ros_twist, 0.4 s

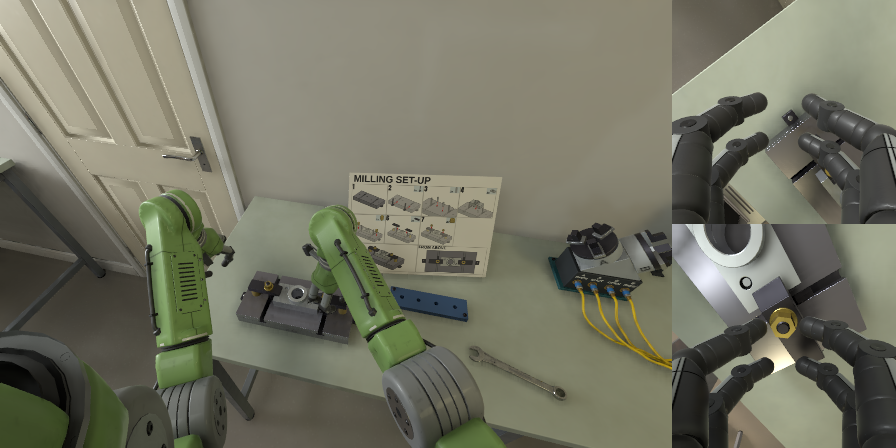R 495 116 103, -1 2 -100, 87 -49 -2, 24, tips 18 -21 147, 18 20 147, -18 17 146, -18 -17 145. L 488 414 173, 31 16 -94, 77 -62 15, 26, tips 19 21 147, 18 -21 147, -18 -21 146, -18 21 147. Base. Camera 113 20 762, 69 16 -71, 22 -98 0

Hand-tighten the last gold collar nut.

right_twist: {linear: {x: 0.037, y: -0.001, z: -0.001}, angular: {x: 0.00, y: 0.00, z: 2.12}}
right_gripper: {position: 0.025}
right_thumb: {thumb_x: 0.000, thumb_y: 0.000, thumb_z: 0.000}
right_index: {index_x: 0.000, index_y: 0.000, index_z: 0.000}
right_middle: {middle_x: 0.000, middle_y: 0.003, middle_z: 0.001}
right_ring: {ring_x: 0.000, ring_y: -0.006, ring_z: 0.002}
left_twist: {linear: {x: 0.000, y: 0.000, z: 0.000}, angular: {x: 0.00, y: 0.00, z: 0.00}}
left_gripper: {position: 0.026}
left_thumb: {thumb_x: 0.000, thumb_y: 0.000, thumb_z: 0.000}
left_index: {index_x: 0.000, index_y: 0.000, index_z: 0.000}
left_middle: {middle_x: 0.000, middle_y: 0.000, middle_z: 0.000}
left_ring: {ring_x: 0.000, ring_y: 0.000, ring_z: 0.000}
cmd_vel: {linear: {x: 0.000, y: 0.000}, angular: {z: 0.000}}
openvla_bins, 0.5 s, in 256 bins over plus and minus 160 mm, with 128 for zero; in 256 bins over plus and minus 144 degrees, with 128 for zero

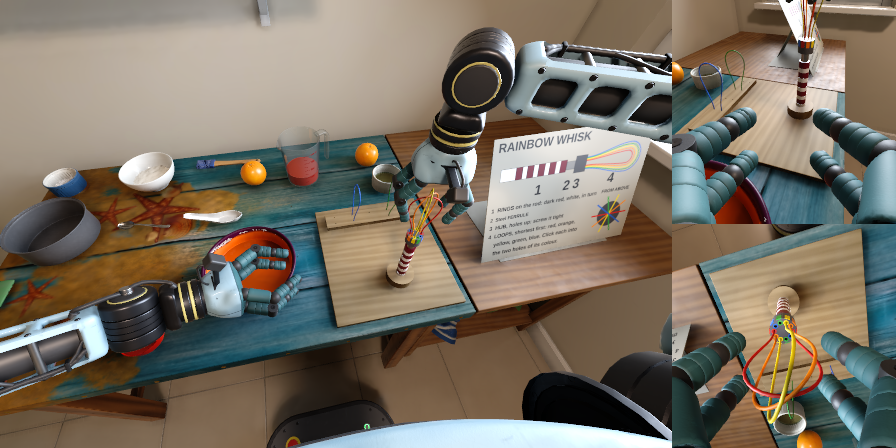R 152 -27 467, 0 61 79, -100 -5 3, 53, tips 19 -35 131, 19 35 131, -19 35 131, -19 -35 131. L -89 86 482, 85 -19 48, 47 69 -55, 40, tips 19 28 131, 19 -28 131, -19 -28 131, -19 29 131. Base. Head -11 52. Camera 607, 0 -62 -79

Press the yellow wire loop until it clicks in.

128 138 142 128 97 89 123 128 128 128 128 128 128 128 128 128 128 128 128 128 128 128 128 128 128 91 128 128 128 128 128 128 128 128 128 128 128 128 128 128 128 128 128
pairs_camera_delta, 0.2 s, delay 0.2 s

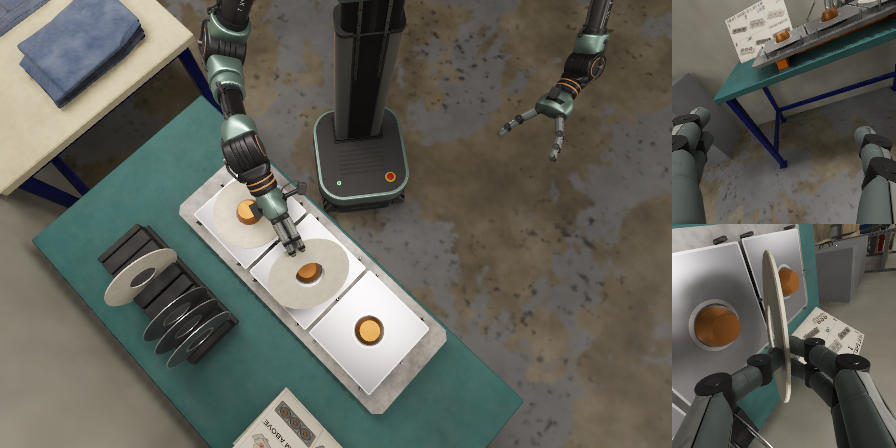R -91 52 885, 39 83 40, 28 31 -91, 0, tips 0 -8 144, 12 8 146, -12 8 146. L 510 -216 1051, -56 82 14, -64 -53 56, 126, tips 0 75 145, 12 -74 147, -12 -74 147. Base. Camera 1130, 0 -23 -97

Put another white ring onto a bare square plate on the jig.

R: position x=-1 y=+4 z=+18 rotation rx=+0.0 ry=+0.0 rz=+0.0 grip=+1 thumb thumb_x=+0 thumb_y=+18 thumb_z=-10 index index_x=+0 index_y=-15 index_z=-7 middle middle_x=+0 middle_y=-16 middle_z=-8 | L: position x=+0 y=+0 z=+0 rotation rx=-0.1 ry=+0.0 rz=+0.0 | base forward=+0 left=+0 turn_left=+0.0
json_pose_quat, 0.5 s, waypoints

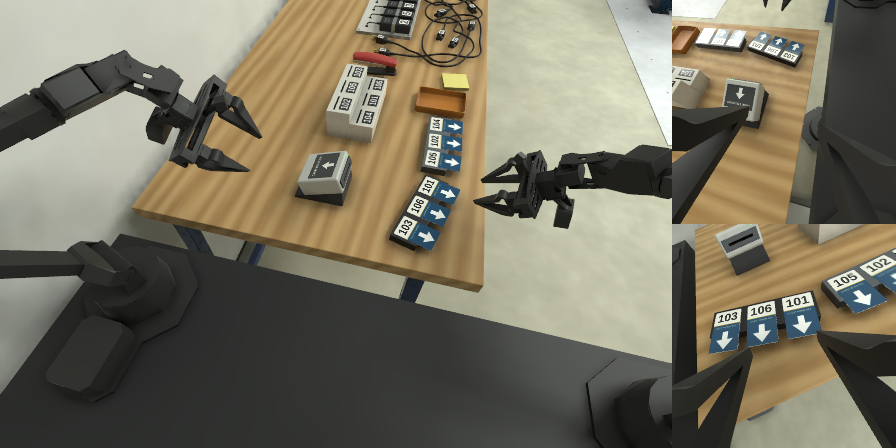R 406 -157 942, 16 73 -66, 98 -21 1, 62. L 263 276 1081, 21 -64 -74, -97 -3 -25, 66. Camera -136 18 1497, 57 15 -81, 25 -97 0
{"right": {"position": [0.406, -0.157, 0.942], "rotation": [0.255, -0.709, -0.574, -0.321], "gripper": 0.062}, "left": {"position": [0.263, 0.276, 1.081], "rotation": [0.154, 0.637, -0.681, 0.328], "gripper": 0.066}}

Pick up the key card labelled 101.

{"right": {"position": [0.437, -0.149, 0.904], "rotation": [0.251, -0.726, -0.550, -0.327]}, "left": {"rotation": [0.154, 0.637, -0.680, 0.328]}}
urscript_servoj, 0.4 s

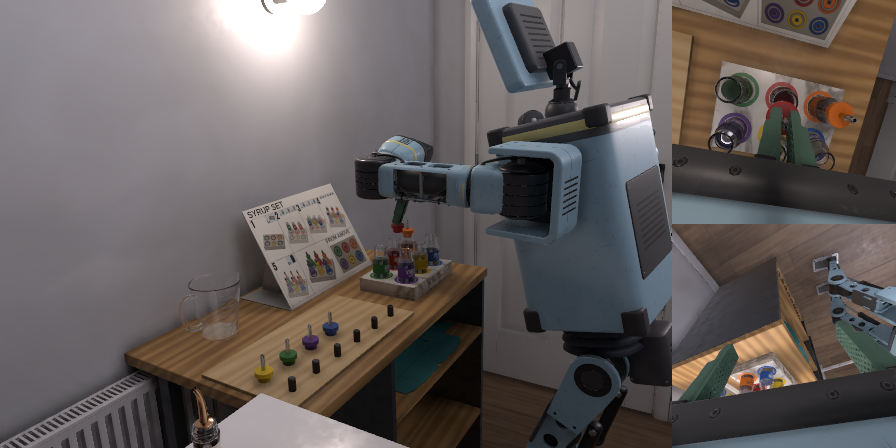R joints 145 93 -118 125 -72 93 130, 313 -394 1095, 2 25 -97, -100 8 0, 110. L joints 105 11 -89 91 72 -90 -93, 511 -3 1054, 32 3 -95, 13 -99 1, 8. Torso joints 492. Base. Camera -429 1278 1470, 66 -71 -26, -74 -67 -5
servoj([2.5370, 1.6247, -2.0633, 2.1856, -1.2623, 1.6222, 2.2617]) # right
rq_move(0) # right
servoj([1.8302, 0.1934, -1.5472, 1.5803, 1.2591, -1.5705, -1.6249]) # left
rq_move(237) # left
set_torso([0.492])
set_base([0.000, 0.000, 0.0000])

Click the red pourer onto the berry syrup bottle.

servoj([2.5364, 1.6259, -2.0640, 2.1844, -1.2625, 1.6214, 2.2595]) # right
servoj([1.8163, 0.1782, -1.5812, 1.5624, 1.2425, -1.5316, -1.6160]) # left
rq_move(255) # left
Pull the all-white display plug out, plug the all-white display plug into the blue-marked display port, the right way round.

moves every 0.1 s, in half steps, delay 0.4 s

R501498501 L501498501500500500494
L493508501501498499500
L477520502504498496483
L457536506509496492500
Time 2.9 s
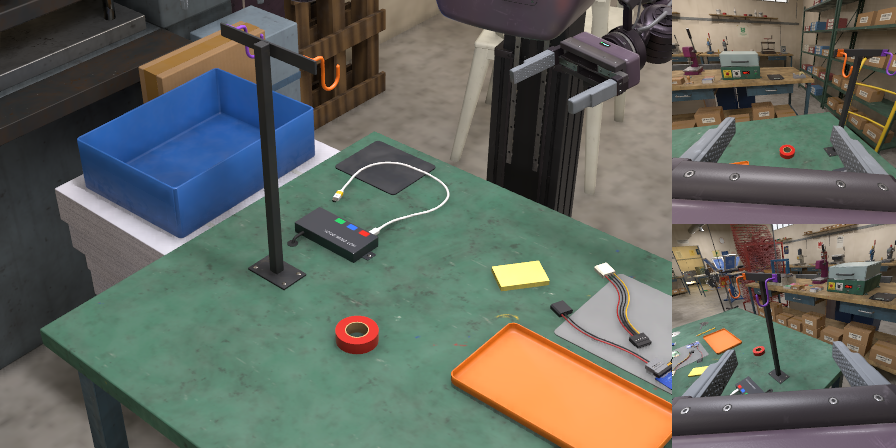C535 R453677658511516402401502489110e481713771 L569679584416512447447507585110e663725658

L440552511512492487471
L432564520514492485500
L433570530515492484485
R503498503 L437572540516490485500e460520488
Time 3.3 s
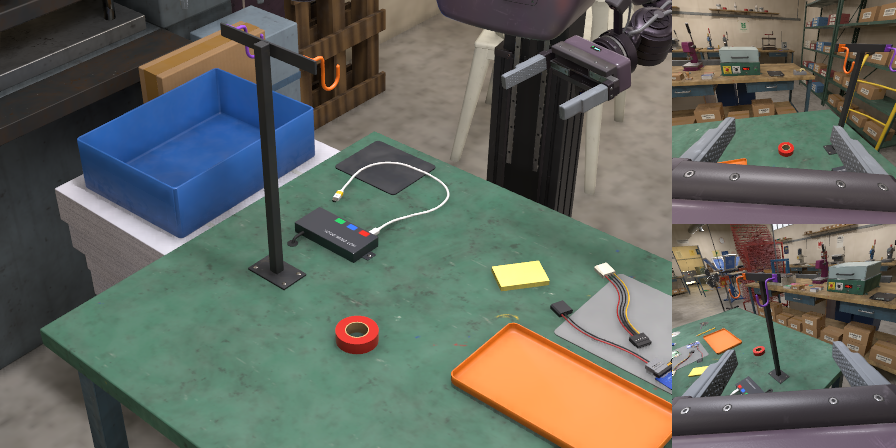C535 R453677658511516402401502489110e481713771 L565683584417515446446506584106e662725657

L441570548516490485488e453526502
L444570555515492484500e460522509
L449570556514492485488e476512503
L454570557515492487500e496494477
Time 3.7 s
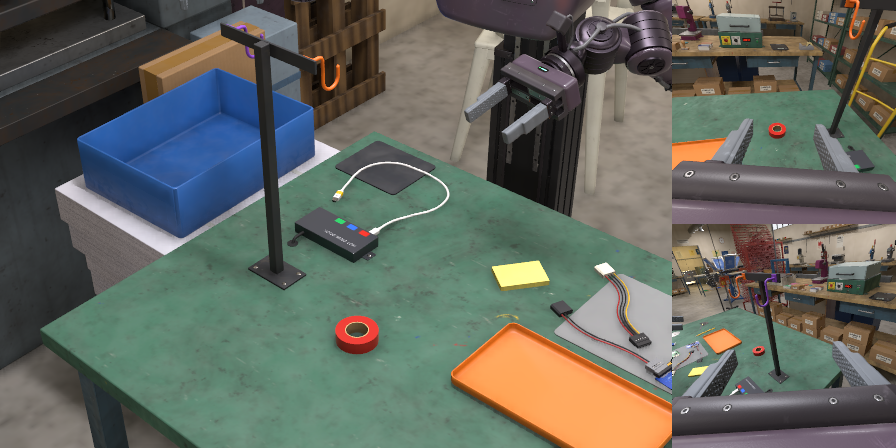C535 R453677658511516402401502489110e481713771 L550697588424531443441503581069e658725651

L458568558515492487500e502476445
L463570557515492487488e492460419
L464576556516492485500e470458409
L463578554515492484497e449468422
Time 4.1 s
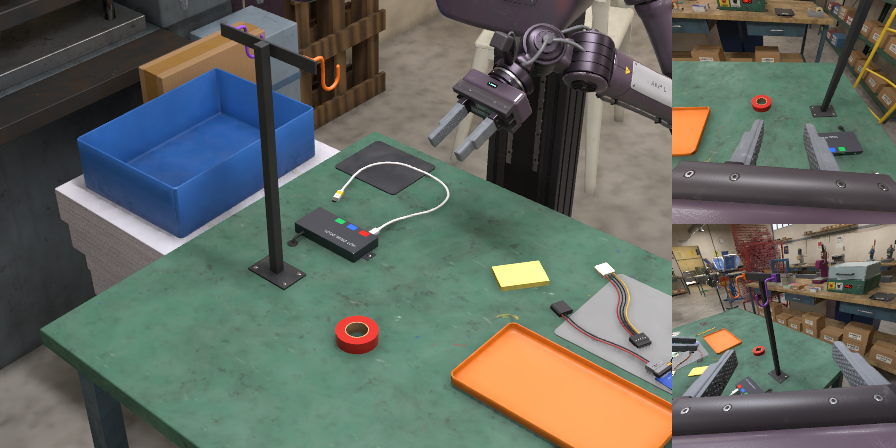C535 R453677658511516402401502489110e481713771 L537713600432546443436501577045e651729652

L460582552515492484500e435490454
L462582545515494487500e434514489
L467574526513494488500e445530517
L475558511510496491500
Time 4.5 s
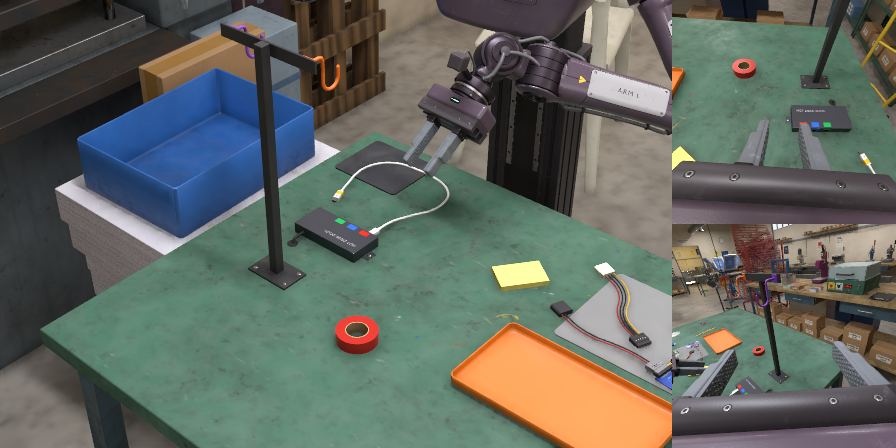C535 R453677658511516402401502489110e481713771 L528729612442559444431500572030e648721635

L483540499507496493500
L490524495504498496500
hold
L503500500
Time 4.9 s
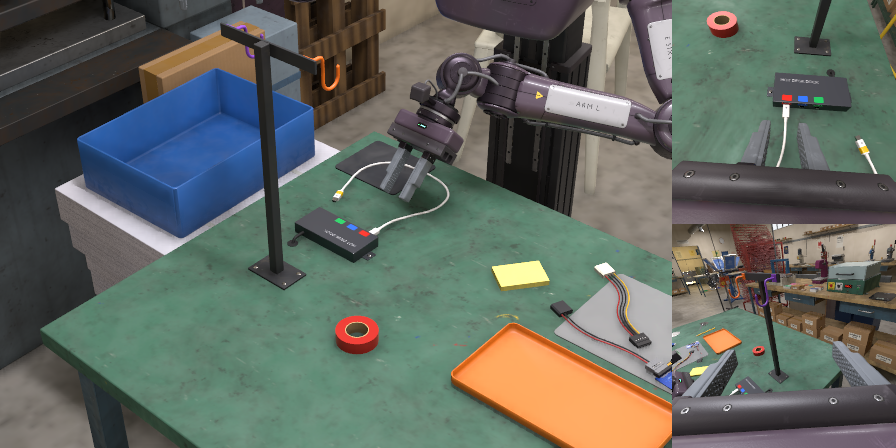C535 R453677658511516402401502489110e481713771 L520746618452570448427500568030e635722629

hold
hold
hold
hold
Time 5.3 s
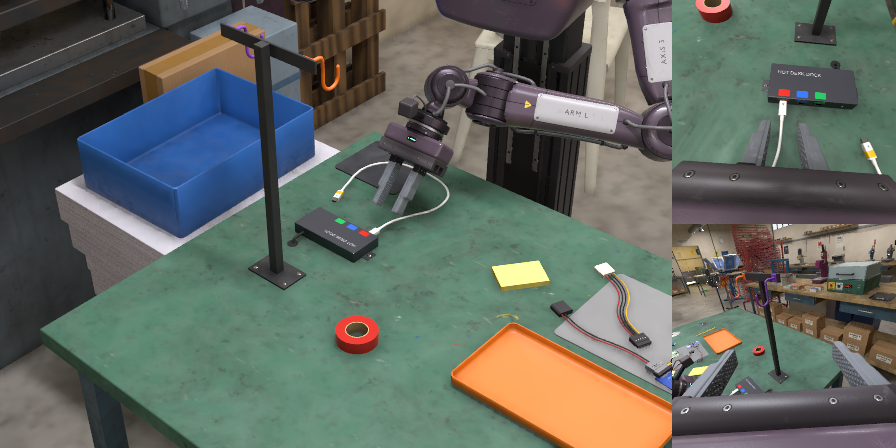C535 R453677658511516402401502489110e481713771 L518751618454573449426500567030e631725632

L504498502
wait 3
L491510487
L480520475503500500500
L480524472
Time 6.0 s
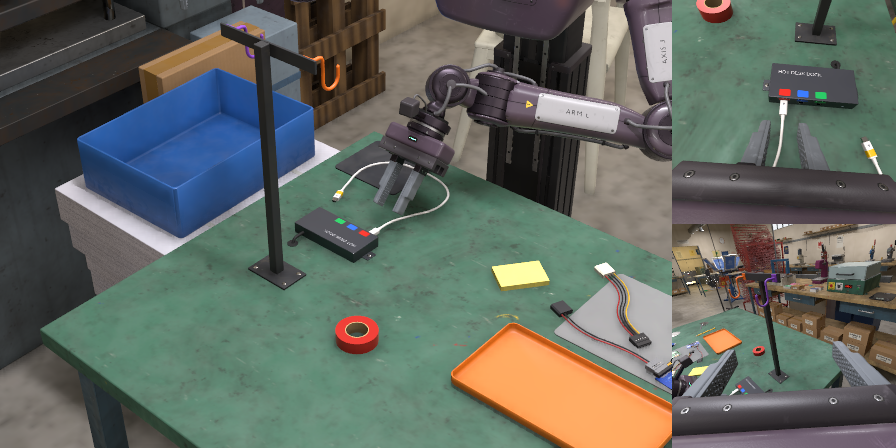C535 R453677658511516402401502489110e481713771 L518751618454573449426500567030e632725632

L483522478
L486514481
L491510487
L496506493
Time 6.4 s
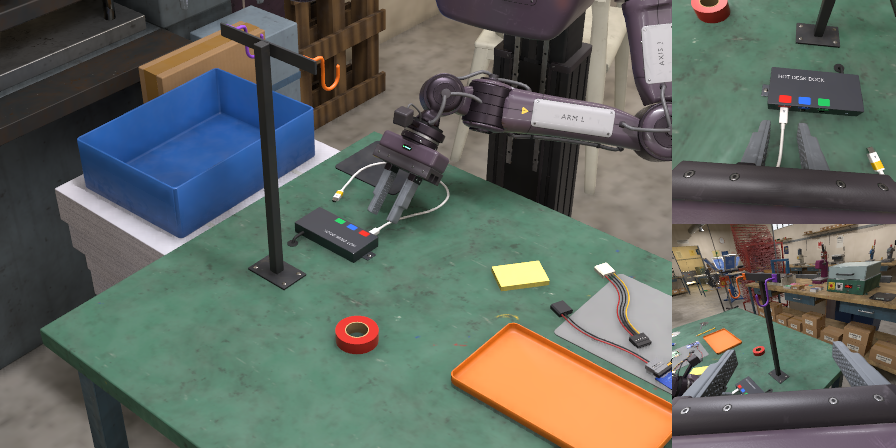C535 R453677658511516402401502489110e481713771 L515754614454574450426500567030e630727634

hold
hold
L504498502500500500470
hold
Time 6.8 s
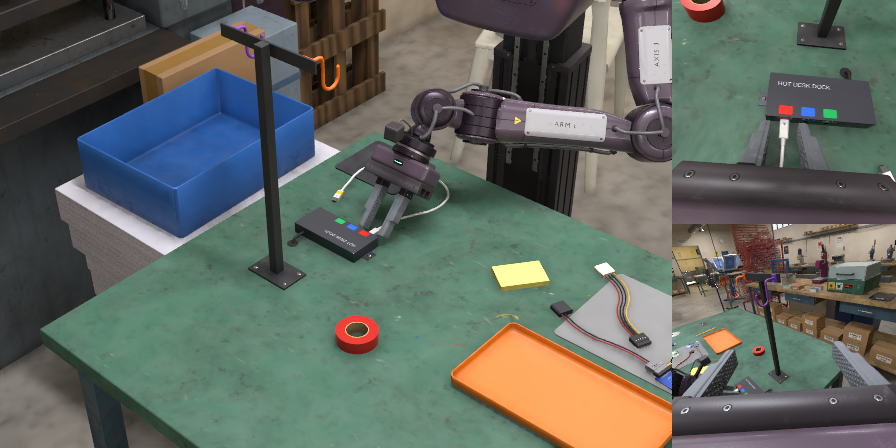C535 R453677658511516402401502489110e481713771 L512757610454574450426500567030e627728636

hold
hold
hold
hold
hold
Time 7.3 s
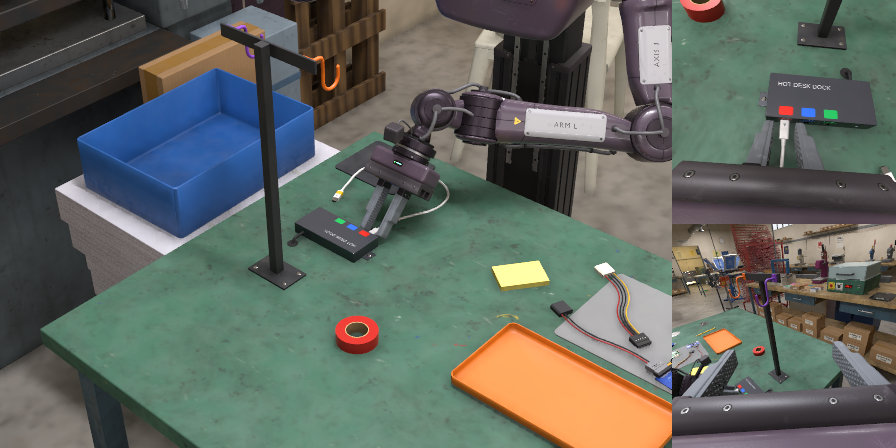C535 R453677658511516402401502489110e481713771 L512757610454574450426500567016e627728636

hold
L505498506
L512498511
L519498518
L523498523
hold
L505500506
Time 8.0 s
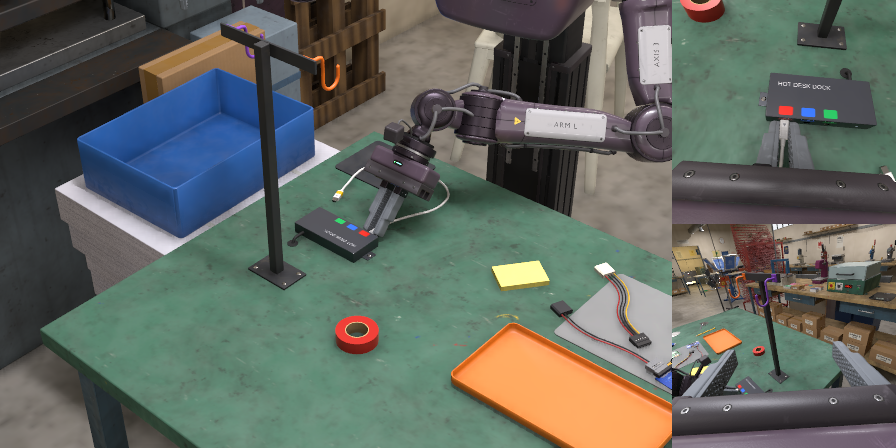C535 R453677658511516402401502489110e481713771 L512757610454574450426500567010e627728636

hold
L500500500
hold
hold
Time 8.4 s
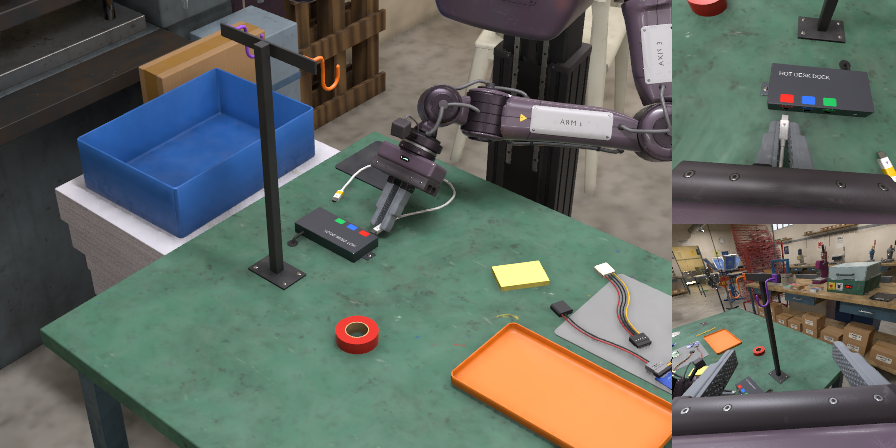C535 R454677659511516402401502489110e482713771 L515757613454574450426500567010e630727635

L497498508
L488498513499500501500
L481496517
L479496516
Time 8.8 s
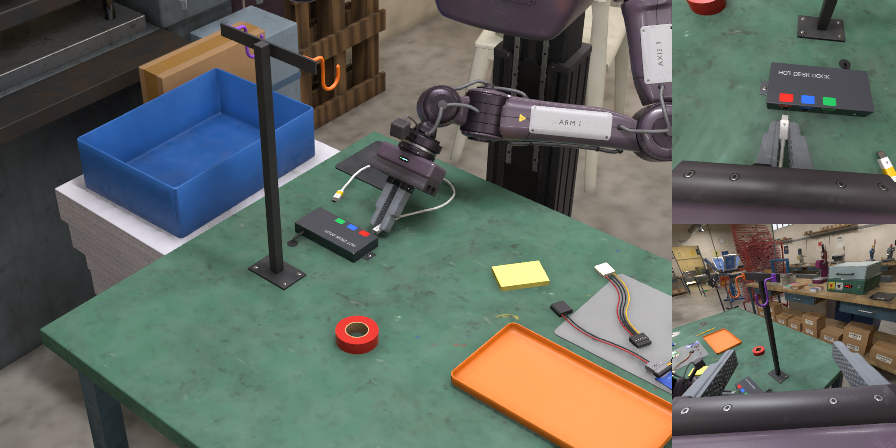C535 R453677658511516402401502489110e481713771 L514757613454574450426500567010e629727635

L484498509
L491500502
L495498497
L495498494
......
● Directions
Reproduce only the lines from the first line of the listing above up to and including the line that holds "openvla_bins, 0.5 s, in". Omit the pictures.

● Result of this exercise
ros_twist, 0.4 s

R 495 116 103, -1 2 -100, 87 -49 -2, 24, tips 18 -21 147, 18 20 147, -18 17 146, -18 -17 145. L 488 414 173, 31 16 -94, 77 -62 15, 26, tips 19 21 147, 18 -21 147, -18 -21 146, -18 21 147. Base. Camera 113 20 762, 69 16 -71, 22 -98 0

Hand-tighten the last gold collar nut.

right_twist: {linear: {x: 0.037, y: -0.001, z: -0.001}, angular: {x: 0.00, y: 0.00, z: 2.12}}
right_gripper: {position: 0.025}
right_thumb: {thumb_x: 0.000, thumb_y: 0.000, thumb_z: 0.000}
right_index: {index_x: 0.000, index_y: 0.000, index_z: 0.000}
right_middle: {middle_x: 0.000, middle_y: 0.003, middle_z: 0.001}
right_ring: {ring_x: 0.000, ring_y: -0.006, ring_z: 0.002}
left_twist: {linear: {x: 0.000, y: 0.000, z: 0.000}, angular: {x: 0.00, y: 0.00, z: 0.00}}
left_gripper: {position: 0.026}
left_thumb: {thumb_x: 0.000, thumb_y: 0.000, thumb_z: 0.000}
left_index: {index_x: 0.000, index_y: 0.000, index_z: 0.000}
left_middle: {middle_x: 0.000, middle_y: 0.000, middle_z: 0.000}
left_ring: {ring_x: 0.000, ring_y: 0.000, ring_z: 0.000}
cmd_vel: {linear: {x: 0.000, y: 0.000}, angular: {z: 0.000}}
openvla_bins, 0.5 s, in 256 bins over plus and minus 160 mm, with 128 for zero; in 256 bins over plus and minus 144 degrees, with 128 for zero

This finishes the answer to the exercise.